Magani pasti sudah gila. Pertemuannya yang terakhir dengan Gemma, membuatnya harus berulang kali mengecek ponsel. Pesan yang ia kirimkan dua hari lalu tidak kunjung mendapat balasan.

"Dipandangin aja terus foto Mbak Gemma. Sampai meleleh, sampai orangnya kegigit-gigit di rumahnya sana, karena ada yang lagi mikirin segitunya." Suara Arwinda membuat Magani buru-buru mematikan layar ponsel. "Sudah terlanjur ketahuan. Nggak ada gunanya ditutup-tutupi lagi."

"Chatku nggak dibalas-balas sama dia." Keluh Magani, kepalang tanggung. "Dari beberapa hari yang lalu."

"Hah? Sama Mbak Gemma nggak dibalas?" Sembur Arwinda. "Aku tadi pagi baru aja chat langsung dibalas tuh. Mau antar ibu kontrol."

"Dia nggak balas aku." Ulangnya lirih.

"Ketimpa mungkin. Secara yang ngechat dia pasti banyak banget. Mbak Gemma sesibuk apa pun nggak pernah nggak balas chatku sih. Sekarang ini aku cukup sering chat dia, konsultasi soal ibu. Pasti orangnya langsung balas. Memangnya Mas chat apaan? Penting banget? Soal proyek di kliniknya?"

Magani menggeleng. "Bukan."

"Terus?" Desak Arwinda penasaran.

"Kamu nggak perlu tahu lah. Yang pasti ini nggak dibalas sama dia." Gerutu Magani kesal. Mirip seperti remaja kasmaran yang merasa tidak dihargai karena pesannya tidak dibalas.
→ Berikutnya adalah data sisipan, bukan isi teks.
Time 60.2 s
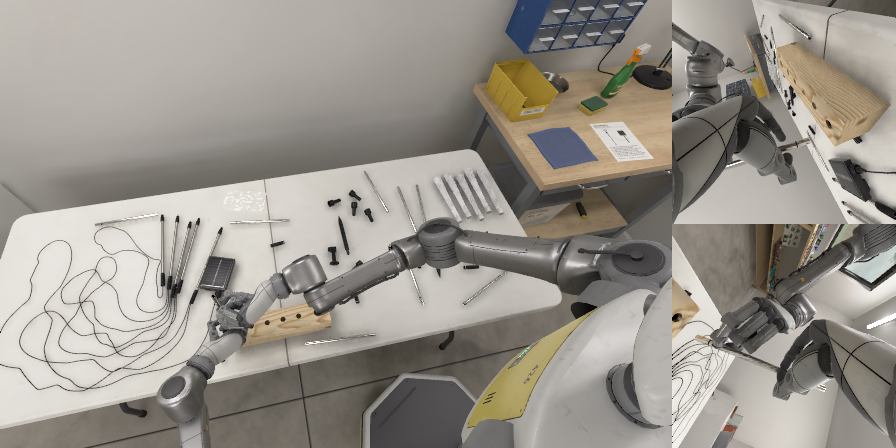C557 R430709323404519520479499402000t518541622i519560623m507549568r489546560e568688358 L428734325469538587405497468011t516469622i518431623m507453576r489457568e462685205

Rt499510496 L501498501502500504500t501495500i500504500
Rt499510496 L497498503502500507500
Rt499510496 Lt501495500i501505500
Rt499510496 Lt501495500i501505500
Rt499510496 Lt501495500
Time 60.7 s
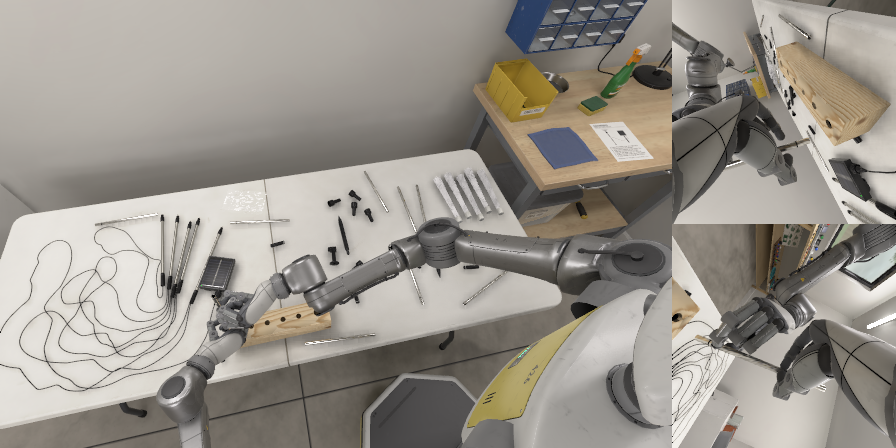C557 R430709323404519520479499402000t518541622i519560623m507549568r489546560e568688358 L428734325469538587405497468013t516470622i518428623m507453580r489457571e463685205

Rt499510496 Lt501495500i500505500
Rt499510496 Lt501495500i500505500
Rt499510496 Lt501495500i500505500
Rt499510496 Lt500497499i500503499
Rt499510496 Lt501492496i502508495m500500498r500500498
"Tapi Mbak Gemma nggak mungkin nggak balas kalau urusannya sama kerjaan, Mas. Paling juga balesnya lama, karena dia lagi sibuk. Mbak Gemma tuh ...."
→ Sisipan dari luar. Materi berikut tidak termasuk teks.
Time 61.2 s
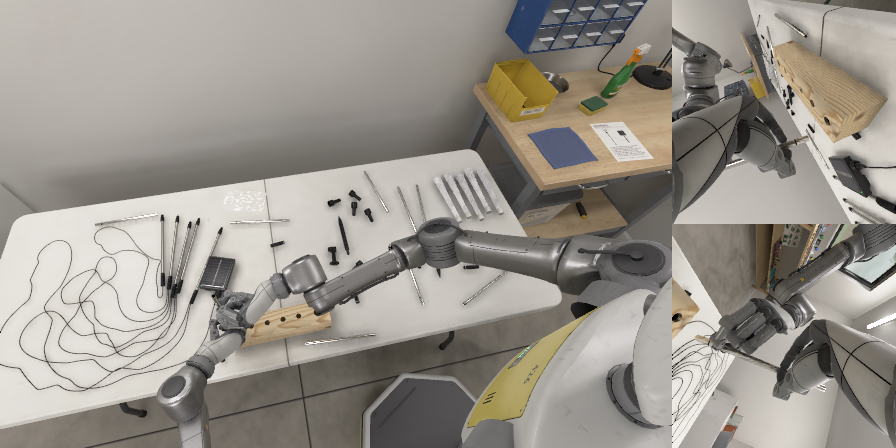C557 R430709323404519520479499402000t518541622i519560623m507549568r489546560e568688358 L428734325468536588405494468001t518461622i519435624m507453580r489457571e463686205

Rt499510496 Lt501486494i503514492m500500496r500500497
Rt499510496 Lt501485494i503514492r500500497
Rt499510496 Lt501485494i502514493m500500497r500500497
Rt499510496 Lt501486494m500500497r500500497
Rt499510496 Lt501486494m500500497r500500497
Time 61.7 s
"Aku ajak makan siang di luar." Potong Magani akhirnya memilih terus terang.

"Apa?!" Jerit Arwinda syok.

Sudah diduga adiknya ini aku merespon berlebihan. Seharusnya tadi ia tidak tertangkap basah sedang memandangi gambar Gemma di ponselnya. Kasus ini pasti akan jadi bulan-bulanan Arwinda sampai nanti.

"Astaga, aku ketinggalan info nih! Kalian, maksudku, kok Mas berani banget ngajak Mbak Gemma makan siang? Berarti, sebelum ini, kalian sudah jalan bareng? Wow, daebak!"

"Makan siang aja, Win. Apa salahnya?" Tegas Magani, agar adiknya yang cerewet ini berhenti membuatnya terpojok.

"Ya ya ya, bahasa halusnya memang gitu, tapi itu nggak jauh beda sama ngajakin cewek ngedate. Astaga." Arwinda benar-benar sangat berlebihan. Magani sudah salah memilih teman berbagi. "Bu, tahu nggak sih, Mas Gani loh, ngechatin Mbak Gemma. Sumpah, genit banget nggak sih?!" Dengan tidak tahu diri adiknya yang bodoh ini malah meneruskan informasi pada ibunya yang baru saja muncul di ruang keluarga.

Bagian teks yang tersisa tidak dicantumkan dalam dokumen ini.